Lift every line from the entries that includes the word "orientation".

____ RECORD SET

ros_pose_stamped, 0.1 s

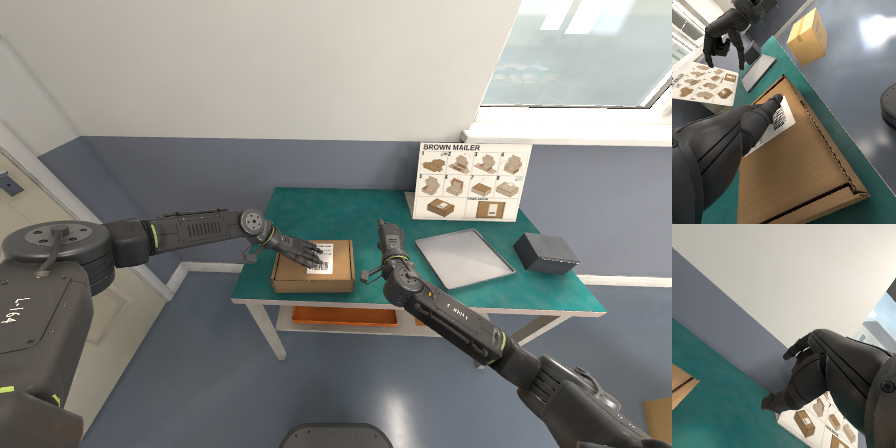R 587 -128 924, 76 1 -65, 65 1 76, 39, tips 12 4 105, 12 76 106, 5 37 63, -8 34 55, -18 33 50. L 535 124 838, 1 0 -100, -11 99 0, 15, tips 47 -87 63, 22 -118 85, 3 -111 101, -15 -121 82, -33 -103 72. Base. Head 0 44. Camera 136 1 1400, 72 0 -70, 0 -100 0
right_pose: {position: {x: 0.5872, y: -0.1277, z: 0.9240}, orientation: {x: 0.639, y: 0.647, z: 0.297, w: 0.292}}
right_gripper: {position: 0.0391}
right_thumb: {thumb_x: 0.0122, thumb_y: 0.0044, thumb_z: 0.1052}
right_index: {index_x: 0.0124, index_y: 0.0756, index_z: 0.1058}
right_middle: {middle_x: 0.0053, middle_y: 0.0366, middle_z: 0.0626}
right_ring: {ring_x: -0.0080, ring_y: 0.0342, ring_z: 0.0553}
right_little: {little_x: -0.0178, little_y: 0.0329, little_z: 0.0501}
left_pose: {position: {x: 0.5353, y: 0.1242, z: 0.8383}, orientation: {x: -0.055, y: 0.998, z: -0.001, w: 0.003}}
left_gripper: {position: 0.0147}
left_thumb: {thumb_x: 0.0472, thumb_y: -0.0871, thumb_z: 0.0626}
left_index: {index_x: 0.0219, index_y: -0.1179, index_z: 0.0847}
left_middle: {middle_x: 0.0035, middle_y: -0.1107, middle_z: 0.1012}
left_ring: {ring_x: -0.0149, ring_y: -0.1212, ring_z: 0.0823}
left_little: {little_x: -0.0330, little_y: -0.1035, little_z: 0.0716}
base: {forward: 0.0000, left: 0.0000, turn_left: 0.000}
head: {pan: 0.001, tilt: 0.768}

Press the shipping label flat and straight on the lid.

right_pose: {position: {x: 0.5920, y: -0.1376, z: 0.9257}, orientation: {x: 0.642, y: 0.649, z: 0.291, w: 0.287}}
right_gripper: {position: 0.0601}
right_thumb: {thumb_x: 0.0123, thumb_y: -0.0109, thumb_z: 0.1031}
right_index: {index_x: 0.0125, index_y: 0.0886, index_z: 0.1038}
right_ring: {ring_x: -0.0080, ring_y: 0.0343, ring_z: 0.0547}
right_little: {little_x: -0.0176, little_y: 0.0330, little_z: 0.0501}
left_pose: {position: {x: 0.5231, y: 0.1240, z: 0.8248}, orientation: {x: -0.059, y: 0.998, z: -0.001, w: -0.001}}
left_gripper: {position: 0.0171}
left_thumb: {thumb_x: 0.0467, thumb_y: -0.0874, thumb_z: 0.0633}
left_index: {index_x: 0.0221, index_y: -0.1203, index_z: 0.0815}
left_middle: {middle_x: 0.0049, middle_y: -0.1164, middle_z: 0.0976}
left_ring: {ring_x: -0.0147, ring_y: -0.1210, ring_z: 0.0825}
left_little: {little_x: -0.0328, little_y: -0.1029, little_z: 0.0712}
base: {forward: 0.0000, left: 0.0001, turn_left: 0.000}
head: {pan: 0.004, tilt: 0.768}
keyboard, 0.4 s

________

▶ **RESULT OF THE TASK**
right_pose: {position: {x: 0.5872, y: -0.1277, z: 0.9240}, orientation: {x: 0.639, y: 0.647, z: 0.297, w: 0.292}}
left_pose: {position: {x: 0.5353, y: 0.1242, z: 0.8383}, orientation: {x: -0.055, y: 0.998, z: -0.001, w: 0.003}}
right_pose: {position: {x: 0.5920, y: -0.1376, z: 0.9257}, orientation: {x: 0.642, y: 0.649, z: 0.291, w: 0.287}}
left_pose: {position: {x: 0.5231, y: 0.1240, z: 0.8248}, orientation: {x: -0.059, y: 0.998, z: -0.001, w: -0.001}}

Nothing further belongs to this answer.